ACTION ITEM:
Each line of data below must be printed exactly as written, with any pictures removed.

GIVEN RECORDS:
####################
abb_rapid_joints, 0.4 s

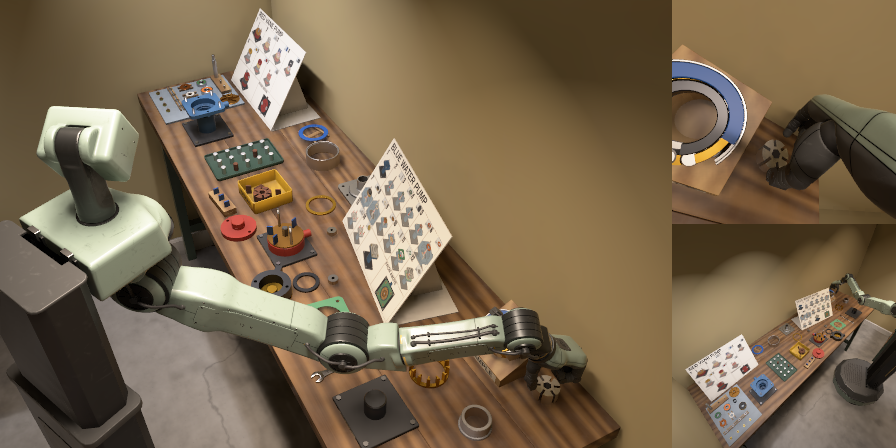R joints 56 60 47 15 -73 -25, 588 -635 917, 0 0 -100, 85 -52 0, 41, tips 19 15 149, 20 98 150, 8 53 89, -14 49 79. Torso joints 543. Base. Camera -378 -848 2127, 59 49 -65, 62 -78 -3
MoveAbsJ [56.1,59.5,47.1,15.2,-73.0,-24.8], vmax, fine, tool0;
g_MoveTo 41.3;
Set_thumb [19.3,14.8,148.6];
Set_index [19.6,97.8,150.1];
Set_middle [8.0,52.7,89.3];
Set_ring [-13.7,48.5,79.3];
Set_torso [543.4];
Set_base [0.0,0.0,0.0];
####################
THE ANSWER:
abb_rapid_joints, 0.4 s

R joints 56 60 47 15 -73 -25, 588 -635 917, 0 0 -100, 85 -52 0, 41, tips 19 15 149, 20 98 150, 8 53 89, -14 49 79. Torso joints 543. Base. Camera -378 -848 2127, 59 49 -65, 62 -78 -3
MoveAbsJ [56.1,59.5,47.1,15.2,-73.0,-24.8], vmax, fine, tool0;
g_MoveTo 41.3;
Set_thumb [19.3,14.8,148.6];
Set_index [19.6,97.8,150.1];
Set_middle [8.0,52.7,89.3];
Set_ring [-13.7,48.5,79.3];
Set_torso [543.4];
Set_base [0.0,0.0,0.0];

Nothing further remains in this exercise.